What is the contribution of a skin factor or location for the production? A NN is treated as a black-box solution since we can't derive answers based on the given approximation. And no way can somehow extract the function from it. A trained NN is a collection of weights that are interconnected following some architecture.
Scientists developed several so-called explainers techniques to understand the internal logic of NNs so that it would be easier to learn what happens to an input to produce an output image. There are two kinds of explanatory models:
Ante-hoc or Interpretable Models - here are the methods that can be explained based on their internal structure. Those methods like Regression, Naïve Bayes, Random Forests, Decision Trees/Graphs.
Post-hoc is the method that tries to explain the outcome by highlighting a part of an image responsible for the final decision. This explanation can be applied to various NN to explain its output, but it does tell much of a model itself. Methods like: visualization, gradients, inverting DNN, Decomposition [arXiv:1911.12116v1].

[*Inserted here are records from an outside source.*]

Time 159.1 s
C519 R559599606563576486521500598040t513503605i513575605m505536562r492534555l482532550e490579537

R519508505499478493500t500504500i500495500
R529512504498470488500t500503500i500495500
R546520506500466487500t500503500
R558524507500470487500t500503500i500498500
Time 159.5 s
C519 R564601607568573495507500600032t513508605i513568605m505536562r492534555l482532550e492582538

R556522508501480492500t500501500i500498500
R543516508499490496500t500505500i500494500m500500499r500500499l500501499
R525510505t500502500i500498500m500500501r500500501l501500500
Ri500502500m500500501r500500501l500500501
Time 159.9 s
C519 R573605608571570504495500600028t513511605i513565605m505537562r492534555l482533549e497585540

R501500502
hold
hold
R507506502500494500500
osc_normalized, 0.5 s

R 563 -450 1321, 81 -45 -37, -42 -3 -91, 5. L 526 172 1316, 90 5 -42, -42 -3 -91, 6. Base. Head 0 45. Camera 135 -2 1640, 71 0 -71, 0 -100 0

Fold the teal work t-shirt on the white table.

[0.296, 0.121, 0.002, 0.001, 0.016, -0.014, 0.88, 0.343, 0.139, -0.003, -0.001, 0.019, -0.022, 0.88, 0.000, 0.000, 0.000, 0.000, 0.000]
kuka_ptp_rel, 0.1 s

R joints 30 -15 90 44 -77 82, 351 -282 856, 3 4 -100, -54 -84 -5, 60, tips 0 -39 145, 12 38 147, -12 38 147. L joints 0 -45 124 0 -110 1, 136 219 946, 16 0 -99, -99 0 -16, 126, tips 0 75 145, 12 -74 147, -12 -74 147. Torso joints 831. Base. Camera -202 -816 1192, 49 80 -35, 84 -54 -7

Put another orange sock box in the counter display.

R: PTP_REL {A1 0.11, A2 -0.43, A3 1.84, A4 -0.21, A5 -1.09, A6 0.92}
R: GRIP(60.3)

We try to make sense of NN with prejudgments and standards that we employ to written mathematical derivations. Mentioned explanatory models try to uncover the hidden meaning of the NN decisions. We need to accept that the black box doesn't mean a wrong solution; it should mean that we need to experiment and find other ways to establish its validity. Otherwise, we will reject any development from this field that would hinder innovation and growth for problems we don't have solutions to yet.